Posted 27 April 2011 - 08:44 AM

Or is the collision the serious issue?

I would think a human could easily observe the data to see if it was some random data that just happened to collide with the correct data. Aka... a video file vs. a random sequence of bits and bites.

Therefore giving some context to the data would be the solution. Compress per file:

record: MD5(file), context

example:

record: cbadbefef18985985 etc., MP3 File

Then when you hit a collision, it'll know because it can't be interpreted as an MP3 file.

###
#14
Members - Reputation: **1970**

Posted 27 April 2011 - 09:00 AM

Is it that I need to be assigning my "Guess" string randomly instead of incrementing by 1? I can see how incrementing from 0 to 2^x would take x guesses. Making it so if you have a terabite file, it would take 8 trillion guesses (8 bits/bite * 1 trillion bites)

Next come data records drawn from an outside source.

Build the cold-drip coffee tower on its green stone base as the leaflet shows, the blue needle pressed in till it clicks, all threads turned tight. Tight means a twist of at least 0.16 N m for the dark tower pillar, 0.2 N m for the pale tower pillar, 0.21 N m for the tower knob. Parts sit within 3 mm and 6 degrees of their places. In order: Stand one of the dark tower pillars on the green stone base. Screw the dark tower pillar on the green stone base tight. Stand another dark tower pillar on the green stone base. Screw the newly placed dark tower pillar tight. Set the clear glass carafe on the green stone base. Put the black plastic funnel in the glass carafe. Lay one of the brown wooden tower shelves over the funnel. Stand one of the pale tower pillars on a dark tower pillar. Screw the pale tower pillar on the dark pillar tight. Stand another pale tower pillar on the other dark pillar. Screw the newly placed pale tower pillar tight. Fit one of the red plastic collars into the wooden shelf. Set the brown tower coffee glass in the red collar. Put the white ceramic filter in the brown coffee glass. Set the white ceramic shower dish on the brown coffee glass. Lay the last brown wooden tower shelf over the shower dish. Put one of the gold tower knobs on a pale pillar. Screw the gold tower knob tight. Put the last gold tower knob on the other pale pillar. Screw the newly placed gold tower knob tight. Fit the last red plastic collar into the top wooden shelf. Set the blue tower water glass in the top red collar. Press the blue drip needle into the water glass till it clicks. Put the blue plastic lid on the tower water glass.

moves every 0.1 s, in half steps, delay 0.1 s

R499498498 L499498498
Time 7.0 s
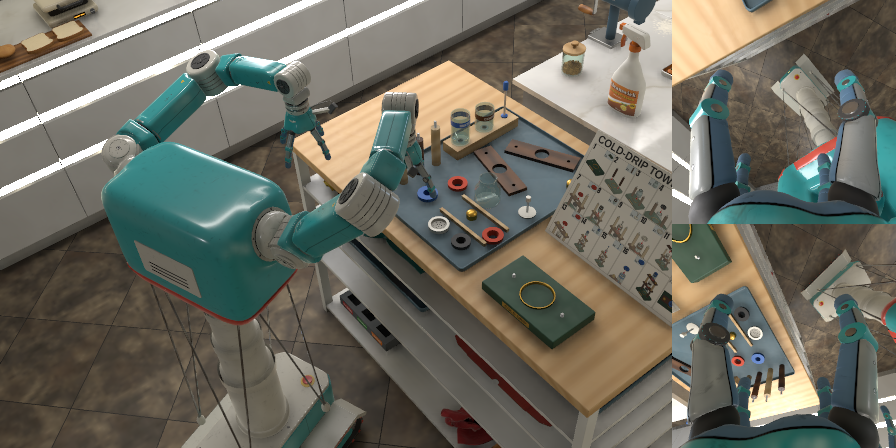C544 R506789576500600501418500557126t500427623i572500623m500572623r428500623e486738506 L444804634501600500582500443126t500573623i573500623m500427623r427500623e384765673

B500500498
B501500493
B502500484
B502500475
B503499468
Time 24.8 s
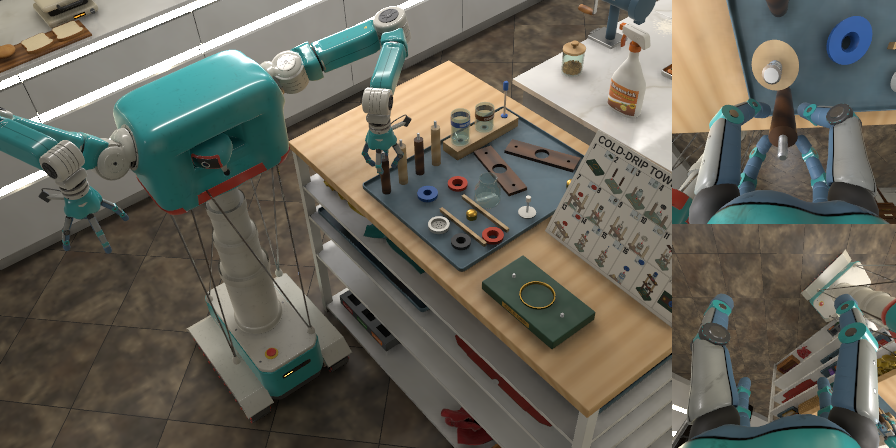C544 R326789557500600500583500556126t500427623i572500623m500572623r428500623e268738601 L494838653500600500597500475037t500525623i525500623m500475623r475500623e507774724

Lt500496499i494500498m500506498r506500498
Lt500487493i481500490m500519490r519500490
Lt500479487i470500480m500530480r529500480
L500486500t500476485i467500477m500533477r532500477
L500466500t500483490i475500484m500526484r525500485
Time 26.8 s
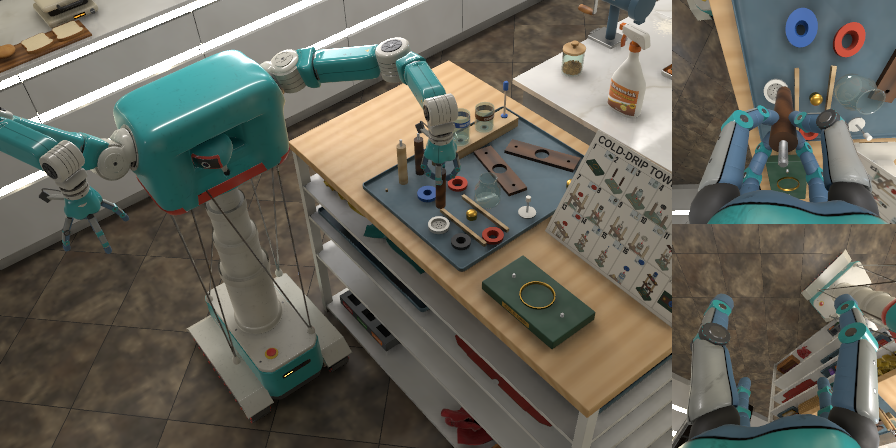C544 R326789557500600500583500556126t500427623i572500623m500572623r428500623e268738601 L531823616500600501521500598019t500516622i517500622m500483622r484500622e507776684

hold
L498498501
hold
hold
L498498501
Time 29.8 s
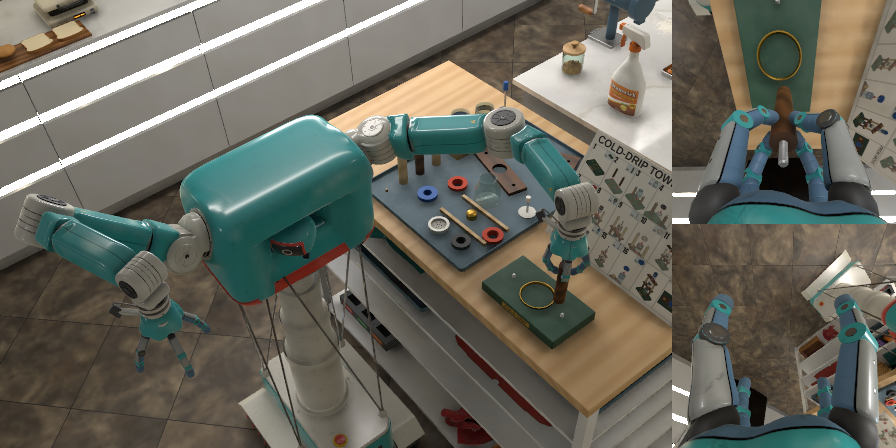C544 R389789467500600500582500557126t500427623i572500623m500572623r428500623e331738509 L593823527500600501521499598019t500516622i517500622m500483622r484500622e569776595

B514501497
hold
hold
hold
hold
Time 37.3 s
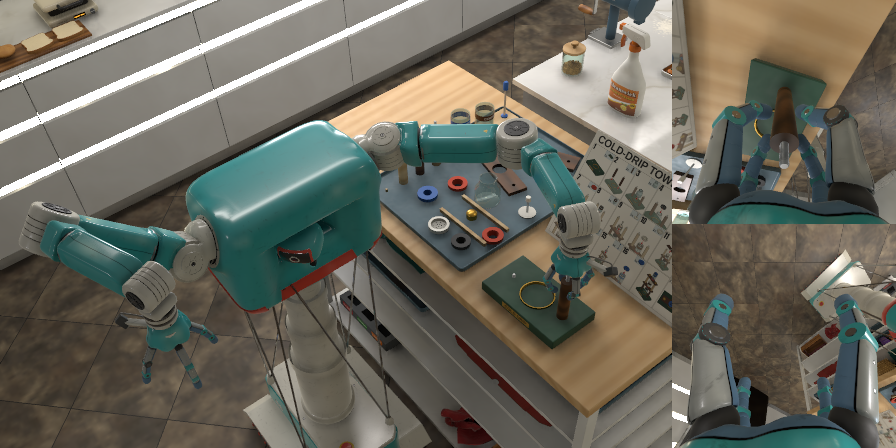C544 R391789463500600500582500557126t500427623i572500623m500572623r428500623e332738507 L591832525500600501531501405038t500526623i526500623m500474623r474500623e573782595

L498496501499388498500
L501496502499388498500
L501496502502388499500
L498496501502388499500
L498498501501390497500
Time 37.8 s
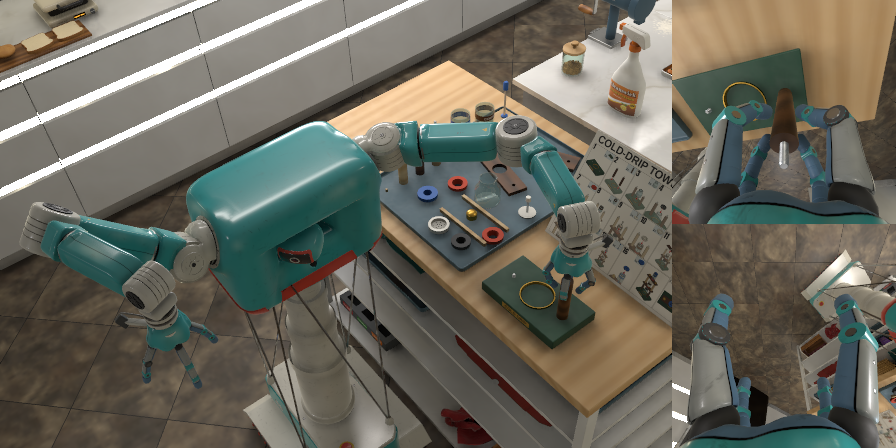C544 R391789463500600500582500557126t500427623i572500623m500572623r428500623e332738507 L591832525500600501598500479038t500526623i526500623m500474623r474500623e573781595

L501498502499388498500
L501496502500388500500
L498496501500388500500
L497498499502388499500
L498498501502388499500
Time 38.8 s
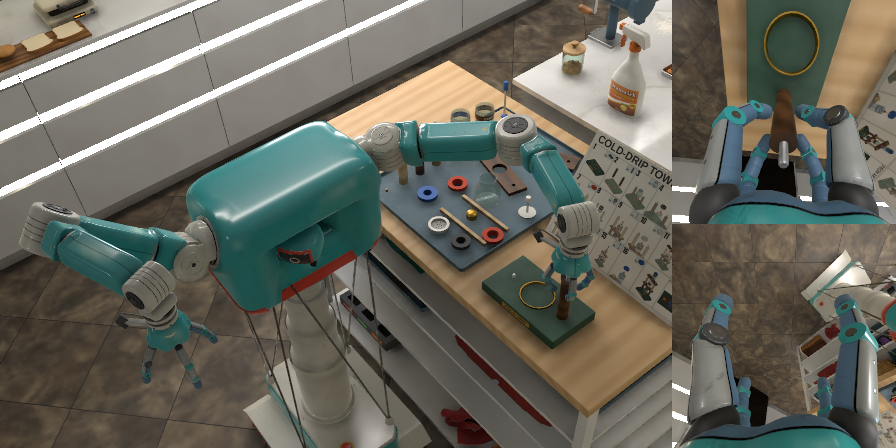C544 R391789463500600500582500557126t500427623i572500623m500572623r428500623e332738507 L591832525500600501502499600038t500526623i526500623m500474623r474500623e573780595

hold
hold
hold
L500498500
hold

Or is the collision the serious issue?

I would think a human could easily observe the data to see if it was some random data that just happened to collide with the correct data. Aka... a video file vs. a random sequence of bits and bites.

See [Md5 - Collision_vulnerabilities] - They show an example where only 4 bytes (same lengths still) are changed in a string of text and yet they both produce the same hash. In a case like this, without already having the correct file available to confirm it, how could you possibly guess which version was the original (assuming you even got it back to one of the results in the first place, which as many have said before, probability says you will never do). Even if as you said a human was looking at it, I don't think they would be able to know.

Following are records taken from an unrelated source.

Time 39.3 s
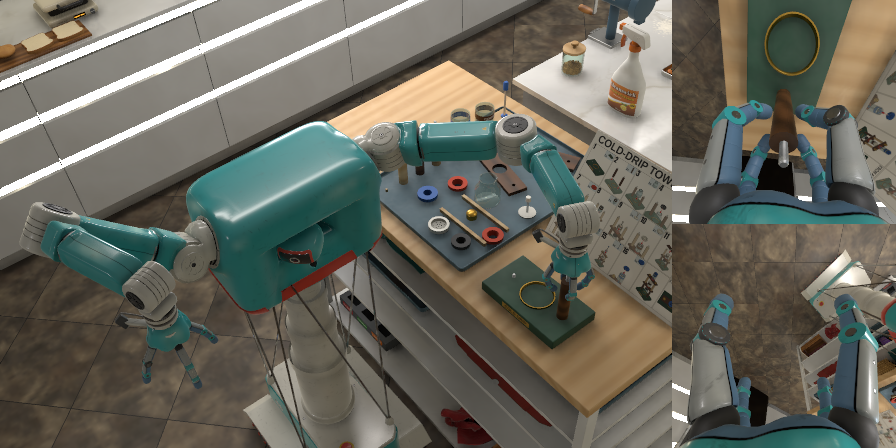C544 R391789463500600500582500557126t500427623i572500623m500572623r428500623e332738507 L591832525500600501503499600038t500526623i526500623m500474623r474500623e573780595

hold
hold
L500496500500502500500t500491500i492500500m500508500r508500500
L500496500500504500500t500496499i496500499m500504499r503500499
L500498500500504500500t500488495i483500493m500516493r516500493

I'll also point you to another similar post a while back - [Gamedev - odd compression idea]. Different "compression" method, same concept. You'll see very similar posts then as what is being posted now (from both poster and those who responded).

###
#15
Members - Reputation: **259**

Posted 27 April 2011 - 09:06 AM

Is it that I need to be assigning my "Guess" string randomly instead of incrementing by 1? I can see how incrementing from 0 to 2^x would take x guesses. Making it so if you have a terabite file, it would take 8 trillion guesses (8 bits/bite * 1 trillion bites)

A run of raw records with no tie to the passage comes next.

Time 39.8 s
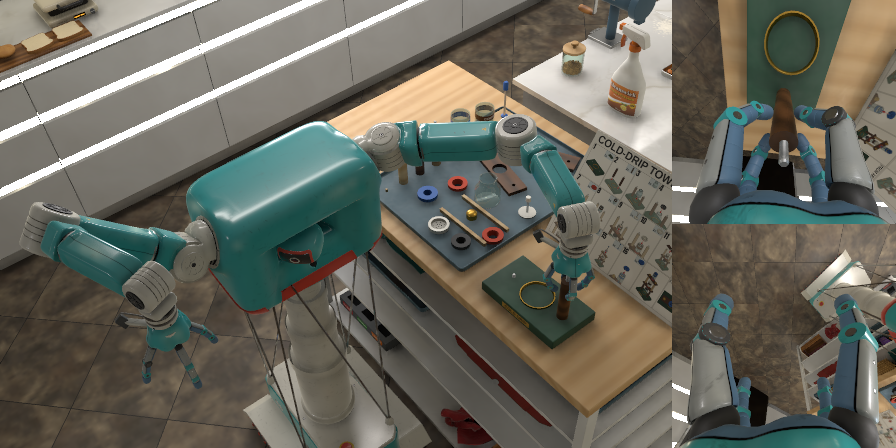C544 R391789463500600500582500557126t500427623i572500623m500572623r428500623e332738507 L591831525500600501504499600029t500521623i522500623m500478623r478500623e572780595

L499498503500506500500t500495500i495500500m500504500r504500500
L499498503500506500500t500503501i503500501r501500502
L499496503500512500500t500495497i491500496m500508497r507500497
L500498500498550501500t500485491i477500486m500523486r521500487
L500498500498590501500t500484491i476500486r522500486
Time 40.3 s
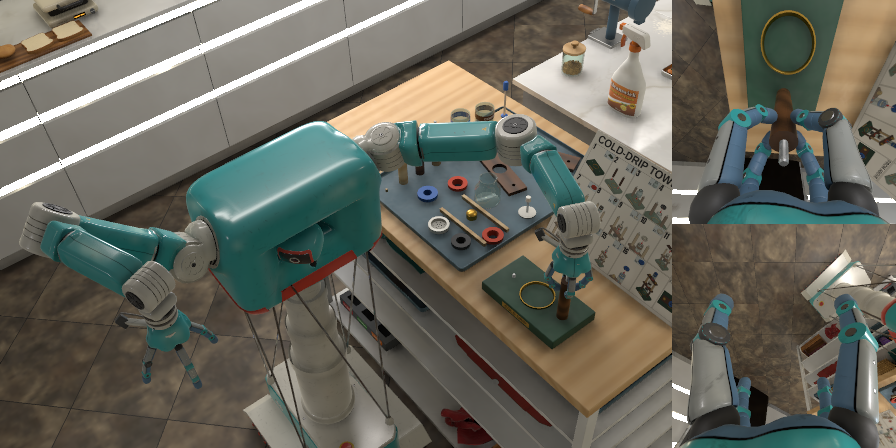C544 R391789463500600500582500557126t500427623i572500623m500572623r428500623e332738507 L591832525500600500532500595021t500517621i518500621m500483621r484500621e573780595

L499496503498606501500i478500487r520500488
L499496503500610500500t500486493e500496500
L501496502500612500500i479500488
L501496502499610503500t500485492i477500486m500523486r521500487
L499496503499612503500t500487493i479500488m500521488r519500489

Or is the collision the serious issue?

I would think a human could easily observe the data to see if it was some random data that just happened to collide with the correct data. Aka... a video file vs. a random sequence of bits and bites.

See [Md5 - Collision_vulnerabilities] - They show an example where only 4 bytes (same lengths still) are changed in a string of text and yet they both produce the same hash. In a case like this, without already having the correct file available to confirm it, how could you possibly guess which version was the original (assuming you even got it back to one of the results in the first place, which as many have said before, probability says you will never do). Even if as you said a human was looking at it, I don't think they would be able to know.

I'll also point you to another similar post a while back - [Gamedev - odd compression idea]. Different "compression" method, same concept. You'll see very similar posts then as what is being posted now (from both poster and those who responded).

What about SHA-1? Does this have that same phenomenon where a small change will produce the same hash?

SHA-1 is actually the compression algorithm I'm using. I was sticking to MD5 cuz I assumed no one here knew about SHA.

###
#16
Members - Reputation: **902**

Posted 27 April 2011 - 09:15 AM

Is it that I need to be assigning my "Guess" string randomly instead of incrementing by 1? I can see how incrementing from 0 to 2^x would take x guesses. Making it so if you have a terabite file, it would take 8 trillion guesses (8 bits/bite * 1 trillion bites)

There are two distinct problems with your approach:

- Generating all possible files quickly grows unfeasible - there are b^n possible sequences where b is the number of choices per element (256 for a byte) and n is the number of elements in the sequence.

Yet again, this grows very fast. There are 4'200 million possible four-byte files (256^4). There's 18 million million millions possible 8-byte files (256^8). - Collisions. If you manage to generate a file that matches the hash before the heat death of the universe, it may be a false positive. You can reduce this chance by making the hash larger or using multiple hashes, but you cannot guarantee anything.

###
#17
Members - Reputation: **1970**

Posted 27 April 2011 - 09:25 AM

What about SHA-1? Does this have that same phenomenon where a small change will produce the same hash?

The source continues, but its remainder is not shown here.